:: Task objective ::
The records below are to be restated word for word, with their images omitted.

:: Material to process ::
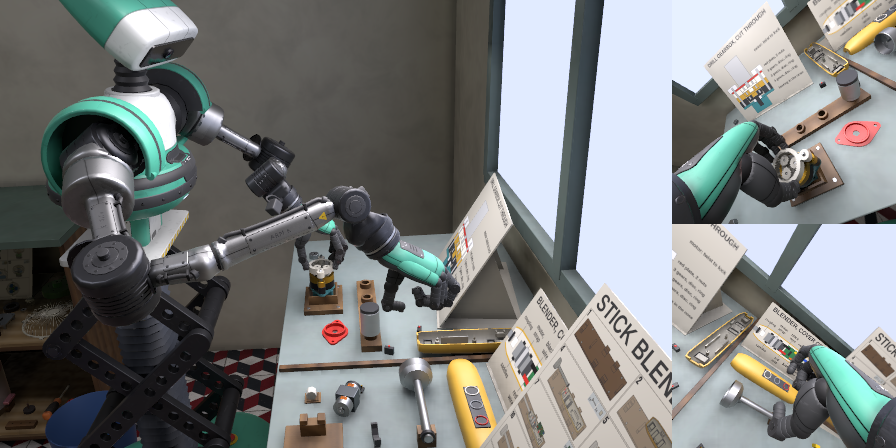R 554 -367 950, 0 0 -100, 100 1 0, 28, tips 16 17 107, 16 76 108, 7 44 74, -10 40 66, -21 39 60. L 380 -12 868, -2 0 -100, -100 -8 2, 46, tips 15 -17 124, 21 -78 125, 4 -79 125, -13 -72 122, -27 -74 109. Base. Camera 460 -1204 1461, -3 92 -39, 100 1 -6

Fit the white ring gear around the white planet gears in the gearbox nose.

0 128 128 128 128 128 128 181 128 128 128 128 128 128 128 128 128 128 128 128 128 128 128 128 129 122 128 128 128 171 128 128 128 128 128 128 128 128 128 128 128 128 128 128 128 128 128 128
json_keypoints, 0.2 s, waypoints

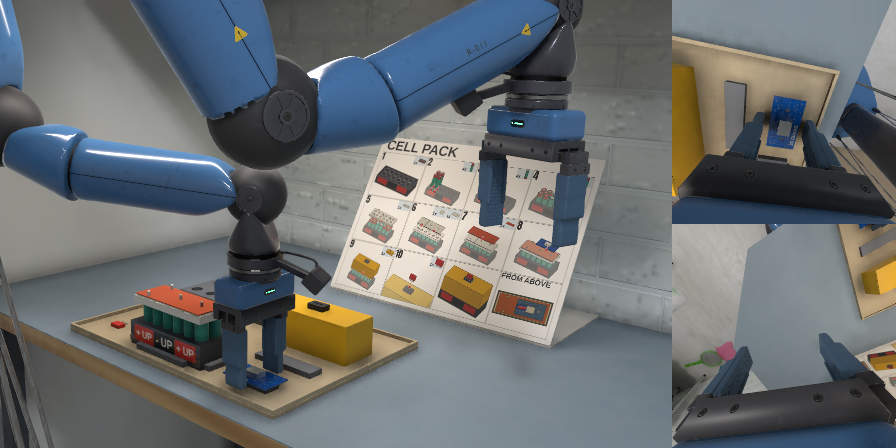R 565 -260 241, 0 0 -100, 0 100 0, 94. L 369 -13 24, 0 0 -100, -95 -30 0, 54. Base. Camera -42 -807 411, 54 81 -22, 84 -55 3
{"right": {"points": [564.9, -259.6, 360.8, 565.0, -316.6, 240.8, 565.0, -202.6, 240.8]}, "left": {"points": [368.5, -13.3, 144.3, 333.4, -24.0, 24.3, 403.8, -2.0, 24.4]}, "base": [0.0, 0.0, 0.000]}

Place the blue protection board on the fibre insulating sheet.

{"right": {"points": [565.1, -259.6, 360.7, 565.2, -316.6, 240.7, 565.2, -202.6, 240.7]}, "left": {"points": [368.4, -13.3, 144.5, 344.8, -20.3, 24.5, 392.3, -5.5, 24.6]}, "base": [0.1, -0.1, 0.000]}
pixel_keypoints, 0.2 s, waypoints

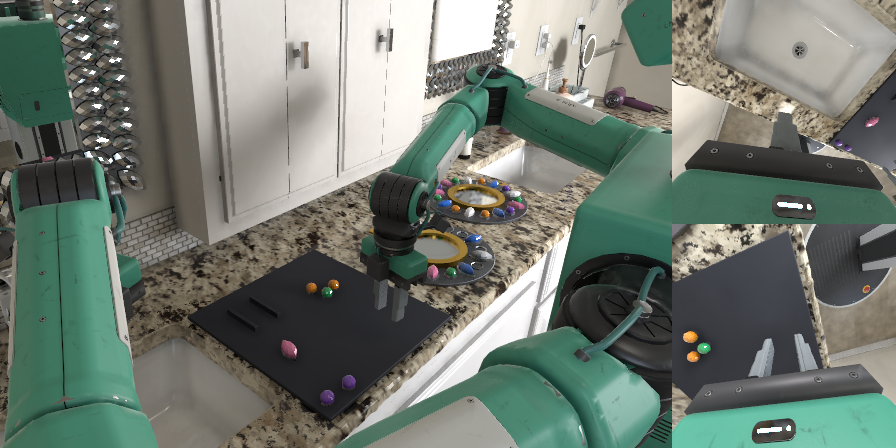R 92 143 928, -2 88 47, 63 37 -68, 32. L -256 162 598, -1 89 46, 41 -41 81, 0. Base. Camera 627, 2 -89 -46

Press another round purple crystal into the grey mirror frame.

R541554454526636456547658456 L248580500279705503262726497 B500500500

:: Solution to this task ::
R 554 -367 950, 0 0 -100, 100 1 0, 28, tips 16 17 107, 16 76 108, 7 44 74, -10 40 66, -21 39 60. L 380 -12 868, -2 0 -100, -100 -8 2, 46, tips 15 -17 124, 21 -78 125, 4 -79 125, -13 -72 122, -27 -74 109. Base. Camera 460 -1204 1461, -3 92 -39, 100 1 -6

Fit the white ring gear around the white planet gears in the gearbox nose.

0 128 128 128 128 128 128 181 128 128 128 128 128 128 128 128 128 128 128 128 128 128 128 128 129 122 128 128 128 171 128 128 128 128 128 128 128 128 128 128 128 128 128 128 128 128 128 128
json_keypoints, 0.2 s, waypoints

R 565 -260 241, 0 0 -100, 0 100 0, 94. L 369 -13 24, 0 0 -100, -95 -30 0, 54. Base. Camera -42 -807 411, 54 81 -22, 84 -55 3
{"right": {"points": [564.9, -259.6, 360.8, 565.0, -316.6, 240.8, 565.0, -202.6, 240.8]}, "left": {"points": [368.5, -13.3, 144.3, 333.4, -24.0, 24.3, 403.8, -2.0, 24.4]}, "base": [0.0, 0.0, 0.000]}

Place the blue protection board on the fibre insulating sheet.

{"right": {"points": [565.1, -259.6, 360.7, 565.2, -316.6, 240.7, 565.2, -202.6, 240.7]}, "left": {"points": [368.4, -13.3, 144.5, 344.8, -20.3, 24.5, 392.3, -5.5, 24.6]}, "base": [0.1, -0.1, 0.000]}
pixel_keypoints, 0.2 s, waypoints

R 92 143 928, -2 88 47, 63 37 -68, 32. L -256 162 598, -1 89 46, 41 -41 81, 0. Base. Camera 627, 2 -89 -46

Press another round purple crystal into the grey mirror frame.

R541554454526636456547658456 L248580500279705503262726497 B500500500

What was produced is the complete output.